Yakubu explained that countries facing true economic collapse do not carry out key reforms such as unifying exchange rates, rebuilding foreign reserves, regaining access to international capital markets, or improving government finances. He noted that Nigeria is making progress in these areas despite ongoing challenges.

He said for years the country operated an economic system that appeared stable on the surface but was weakened by deep inefficiencies, including fuel subsidies, multiple exchange rate windows, and heavy government spending that encouraged profit-making through arbitrage rather than real production.

According to him, these policies largely benefited a small segment of the population while placing hidden costs on the wider economy. Their removal, he said, has exposed the true cost of running the system, leading to higher prices but also improving transparency and restoring confidence in economic management.

On government finances, Yakubu said recent data shows improvement following the removal of the fuel subsidy, with revenues shared under the Federation Account rising by more than 40 percent. He attributed this to better remittance practices and reduced leakages.

He added that Nigeria’s public debt remains below 30 percent of Gross Domestic Product, describing it as moderate compared to other emerging economies, while external reserves have risen above $40 billion, based on figures from the Central Bank of Nigeria.

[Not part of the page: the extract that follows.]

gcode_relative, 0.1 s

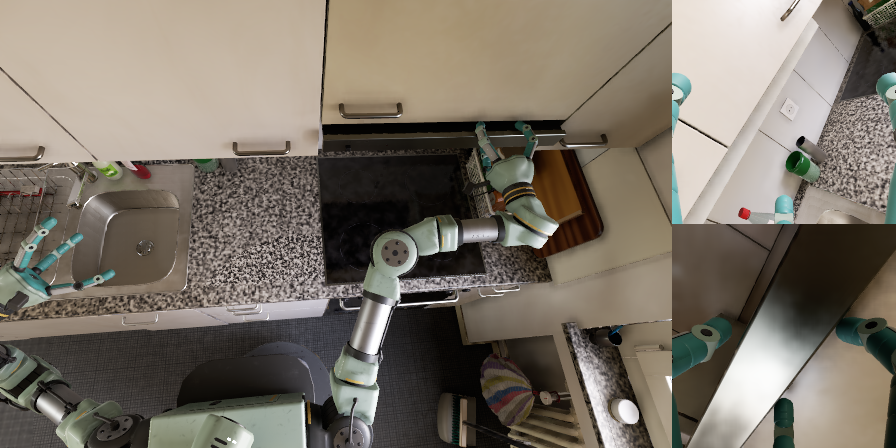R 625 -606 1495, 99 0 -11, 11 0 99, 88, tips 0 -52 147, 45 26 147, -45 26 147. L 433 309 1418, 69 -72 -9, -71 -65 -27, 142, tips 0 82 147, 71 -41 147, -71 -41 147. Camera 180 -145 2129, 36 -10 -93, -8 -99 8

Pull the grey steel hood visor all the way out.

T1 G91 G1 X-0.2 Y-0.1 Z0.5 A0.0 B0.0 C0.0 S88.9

At the state level, he said higher revenues are helping governments meet salary obligations more regularly, with some states introducing adjustments to cushion the effect of rising prices, an indication of improving fiscal space.

The Budget Office boss identified inflation as the most immediate challenge facing the country, linking it to exchange rate changes, higher energy costs, and long-standing supply constraints. He noted, however, that global experience shows such inflationary pressures are often temporary when reforms are sustained.

“The greater risk lies not in reform itself, but in policy inconsistency or reversal,” he said.

Yakubu acknowledged that public frustration is understandable, stressing that Nigerians have every right to expect better living conditions. However, he urged citizens to distinguish between short-term hardship and a breakdown of the economic system.

He maintained that Nigeria’s institutions remain functional, government finances are improving, and reforms are ongoing, describing the current situation as a phase of adjustment rather than decline.

Looking ahead, he said the next stage of reforms must focus on translating economic gains into real improvements in people’s lives through investments in healthcare, education, and targeted social support programmes.

He warned that the success of the reforms will ultimately be judged by their impact on everyday life, not just policy decisions.

Yakubu also cautioned against abandoning the reform process, noting that doing so would weaken investor confidence, reverse progress, and bring back the distortions that previously slowed economic growth. “This moment demands patience, discipline, and resolve. Nigeria is not collapsing; it is undertaking a necessary correction and laying the foundation for a more resilient economic future,” he said.